The principles of fair and equal competition drive many aspects of procurement law and policy. These principles are evident in the FAR’s requirement that when an agency engages in discussions with offerors, the agency cannot “engage in conduct that [f]avors one offeror over another.” Discussions often occur as part of the procurement process, and can be beneficial to the agency and offerors. However, discussions have their drawbacks. If an unsuccessful offeror believes that other offerors were given better direction or provided with more information, discussions can provide the basis for a protest based on purportedly unequal discussions.
At first glance, the rule that discussions between the Government and offerors must be equal and not favor one offeror over another seems clear. However, application of the rule can be complicated because agencies are not required to conduct identical discussions with offerors, and because discussions must be tailored to offerors’ different proposals. As such, when GAO or the CFC is faced with a protest alleging unequal discussions, it is not a simple matter of determining how many questions were asked, how long discussions were conducted, or the type and number of issues that were addressed. Instead, the question is whether the agency’s questions or statements made during discussions gave an offeror an unfair advantage.
In some instances, determining whether an offeror had an unfair advantaged requires a nuanced analysis. For example, in Sytronics, Inc., the agency told Sytronics that its proposed price “appears high” and told Jenkins Electric Company that its proposed price “appears excessive.” When the offerors submitted their final proposals, Sytronics lowered its price by 4% and Jenkins lowered its price by 8%. Although the agency stated that it did not intend to favor one offeror over another, and the use of different adjectives was inadvertent, GAO sustained the protest. GAO reasoned that an offeror would reasonably view the word “excessive” as sending a stronger message than “high,” and that distinction was illustrated by Jenkins’ larger price adjustment.
Other questions of unfair competitive advantage are more clear-cut. In Zodiac of North America, the protester argued that an agency engaged in unequal discussions when it provided the awardee with multiple rounds of discussion questions and engaged in only one round of discussions with the disappointed offeror. The agency was evaluating the technical proposals on a pass/fail basis, and the agency’s concerns with the protester’s proposal were resolved after one round of discussions. GAO denied the protest, reasoning that there was nothing wrong with an agency conducting multiple rounds of discussions to resolve significant weaknesses or deficiencies. When the protester’s proposal was deemed technically acceptable, it could not improve its proposal. Holding additional discussions with offerors whose proposals were not yet deemed technically acceptable did not disadvantage the protester.
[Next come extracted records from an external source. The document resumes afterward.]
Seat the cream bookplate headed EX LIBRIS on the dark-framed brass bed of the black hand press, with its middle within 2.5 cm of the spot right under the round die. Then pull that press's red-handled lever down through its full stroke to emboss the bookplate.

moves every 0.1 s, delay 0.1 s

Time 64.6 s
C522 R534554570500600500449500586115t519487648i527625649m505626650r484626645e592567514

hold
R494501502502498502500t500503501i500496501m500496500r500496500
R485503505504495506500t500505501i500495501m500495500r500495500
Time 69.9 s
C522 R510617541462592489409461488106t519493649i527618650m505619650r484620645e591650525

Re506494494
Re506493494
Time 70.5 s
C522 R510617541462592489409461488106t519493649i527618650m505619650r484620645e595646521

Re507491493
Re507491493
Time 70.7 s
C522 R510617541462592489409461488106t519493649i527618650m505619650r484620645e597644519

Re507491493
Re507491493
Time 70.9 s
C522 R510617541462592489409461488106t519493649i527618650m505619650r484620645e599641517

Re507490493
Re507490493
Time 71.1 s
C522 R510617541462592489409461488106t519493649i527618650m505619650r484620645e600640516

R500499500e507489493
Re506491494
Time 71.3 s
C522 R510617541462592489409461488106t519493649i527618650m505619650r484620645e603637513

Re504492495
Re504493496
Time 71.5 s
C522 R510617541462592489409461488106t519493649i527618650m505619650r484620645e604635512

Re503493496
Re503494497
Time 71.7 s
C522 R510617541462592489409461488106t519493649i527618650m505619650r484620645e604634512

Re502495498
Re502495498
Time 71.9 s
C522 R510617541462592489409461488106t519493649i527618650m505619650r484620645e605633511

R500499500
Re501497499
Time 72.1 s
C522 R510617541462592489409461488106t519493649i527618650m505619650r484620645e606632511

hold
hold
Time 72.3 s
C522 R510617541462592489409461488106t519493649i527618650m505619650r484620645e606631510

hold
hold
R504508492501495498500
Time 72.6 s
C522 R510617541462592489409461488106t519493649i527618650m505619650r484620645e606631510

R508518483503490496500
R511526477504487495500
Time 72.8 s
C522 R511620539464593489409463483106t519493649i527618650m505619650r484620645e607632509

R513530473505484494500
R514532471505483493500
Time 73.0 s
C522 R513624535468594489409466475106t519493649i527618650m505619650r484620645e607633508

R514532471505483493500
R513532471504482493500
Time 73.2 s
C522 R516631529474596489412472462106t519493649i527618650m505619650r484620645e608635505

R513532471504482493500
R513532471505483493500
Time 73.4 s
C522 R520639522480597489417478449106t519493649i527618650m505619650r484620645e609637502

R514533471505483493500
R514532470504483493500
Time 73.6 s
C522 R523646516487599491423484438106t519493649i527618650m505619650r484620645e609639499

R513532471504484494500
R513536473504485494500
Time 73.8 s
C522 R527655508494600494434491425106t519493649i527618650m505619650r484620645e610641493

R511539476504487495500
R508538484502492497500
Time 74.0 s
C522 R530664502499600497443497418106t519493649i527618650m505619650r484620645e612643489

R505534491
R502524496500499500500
The fact that discussions are tailored to an offeror’s proposal can result in an unequal discussions protest, but protesters pursuing such arguments can have a difficult time. For instance, in Apptis Inc., the agency engaged in discussions with the awardee about its technical proposal, past performance, and price proposal, but the Government’s questions to the protester were limited to concerns about its price proposal. To someone unfamiliar with government contracts law, this apparent disparity appears to be unfair. However, the agency did not identify any significant weaknesses in the protester’s technical proposal or its past performance record. In addition, although the agency identified weaknesses and significant weaknesses in the awardee’s technical proposal, it only discussed the significant weaknesses. Because an agency is not required to provide offerors with all-encompassing discussions, and because the agency did not discuss non-significant weaknesses with either offeror, there was no unequal treatment and no basis to sustain the protest.
In one of the leading unequal discussions cases at the CFC, Gentex Corp. v. U.S., the court sustained a protest in which the agency provided the offerors with differing information concerning its technical requirements. The protested contract called for the development of aircrew masks to provide protection in chemical or biological warfare environments. In an email, the agency provided both offerors with information about the requirements for the batteries in the masks (e.g. wear hours, percentage of cold weather operations, etc.). Then, during discussions, the agency advised only one offeror (the awardee) that is proposal was unaffordable and asked whether it considered alternative or rechargeable batteries, or had conducted any cost as an independent variable (CAIV) studies. But the Agency did not provide any comparable information to the protester—and denied the protester’s request for exceptions to the requirements.
Gentex argued that the agency conducted unequal discussions, and the CFC agreed. The court explained: “The lack of clarity in the RFP, the discussions which suggested that [the awardee], but not Gentex, consider a CAIV tradeoff in connection with batteries, and the Air Force’s failure to correct Gentex’s differing understanding of the evaluation scheme of the RFP combined to render this procurement unfair.” The court found a clear violation of FAR 15.306.
One difficult aspect of unequal discussions issues is that in most cases, the issues can only be understood by bid protest counsel examining an administrative record released under a protective order (PO), and the issues usually cannot be discussed in any detail with the client (as doing so would be inconsistent with the PO).
When considering pursuing a protest, contractors should be mindful of an agency’s obligation to conduct equal discussions. It is important to remember that the number of questions raised or issues addressed is not decisive regarding whether discussions were unequal. Instead, contractors must consider the substance of the discussions—and whether they have any basis to believe the agency provided another offeror with an unfair advantage.